Paul and his colleagues kept interest rates stable on Wednesday, and in his first meeting after President Donald Trump’s clear tariff announcements last month, he said the risk of inflation and unemployment was increased.
Paul said the scenario would force a tough choice, to reduce loan costs to help the job market or to overcome prices pressure. And in the meantime, he suggested uncertainty on revenue and scale – and the results of ending trade talks – will maintain policy makers right now.
Referring to the Federal Open Market Committee, BNP Pribas’s chief US economist James Eaglov said, “The decisive turning point in US economic data is absent, the FOMC seems comfortable to remain indefinitely.” “The FOMC is looking forward to the belief that the next move is deducted on the basis of the economy, which is leading to a recession or is a step towards a more restriction policy due to excess inflation.”

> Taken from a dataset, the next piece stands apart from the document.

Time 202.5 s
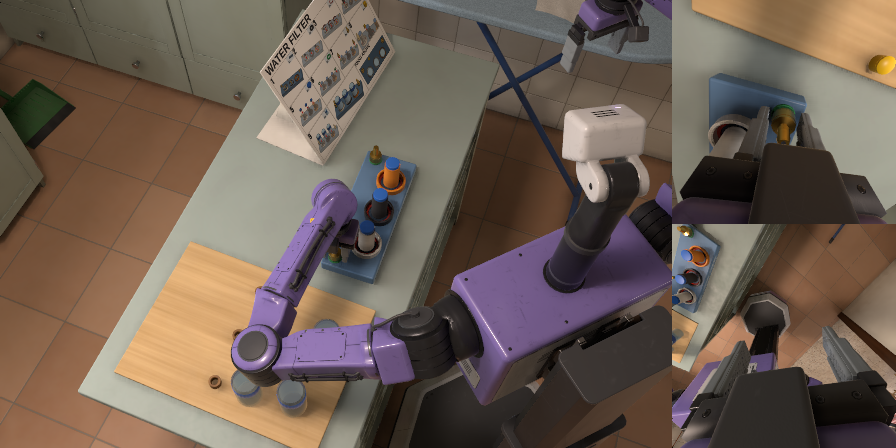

The rate panel unanimously voted to keep the benchmark federal funds rate from 4.25 percent to 4.5 percent, where it has been since December. Trump announced a series of more expected revenue than expected on April 2, but then stopped some of them for 90 days. Levies are now 145 % on imports from China. The nature of the revenue is once again paired by the lack of explanation that where the trade policy will eventually be finalized, the entire economy has eliminated the wave of uncertainty.
Although the levies are still being discussed, economic experts expect widespread weighing on prices and growth. Powell is eliminating strong criticism for not reducing the rates. With reporters behind, the feed chair emphasized that the White House is in a better position to solve the growing risks and uncertainty, and is actually moving in that direction. US and Chinese officials will meet this weekend to discuss prices in Switzerland.

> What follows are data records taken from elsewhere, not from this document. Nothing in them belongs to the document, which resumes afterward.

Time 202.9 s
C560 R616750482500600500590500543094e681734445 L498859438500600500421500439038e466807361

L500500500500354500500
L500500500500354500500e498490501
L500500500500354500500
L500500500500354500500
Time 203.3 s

“Finally, it is for the administration. It is their mandate, not ours,” Paul said. “It seems that we are entering a new phase where the administration interacts with many of our major trading partners and has the ability to replace the image materially.”
In the United States, recession concerns have increased, and some businesses have reported to stop investment decisions in view of uncertainty. Nevertheless, the labor market is flexible, employers increased by 177,000 jobs in April. According to the statement, Fed officials have described the situation in the labor market as “solid”. Recognizing that consumers and business sentiment have become dark between tariff announcements.
Reacting feed
“Generally, when we see the feed, they have very little about the ‘Masters of the Universe’,” said Claudia Saham, chief economist of New Century Advisors. “Fed White House policies are very high on the sound of the voice. They react.”

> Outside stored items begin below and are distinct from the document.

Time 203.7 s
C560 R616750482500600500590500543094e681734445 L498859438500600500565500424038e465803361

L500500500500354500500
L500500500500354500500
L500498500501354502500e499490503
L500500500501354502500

Economists say that working through the economy will take full effect on new taxes. So far, its effects mainly include a rapid decline in emotion and increase in imports. The US economy signed a contract at the beginning of the year for the first time since 2022, but a basic demand gauge remained.
Future Markets show that investors still expect a shortage of three interests this year, with the difficulties of cutting up to about 85 85 % in early July. Most economists and investors do not expect the feed will reduce lower rates at its next meeting in June.
“You’re not taking data until June, which really provides you with enough information,” said Alan Made, a research professor at the University of Duke University. “Initially you might be really thinking about July, but clearly I think it’s September, and I’m not sure they are going to bite.”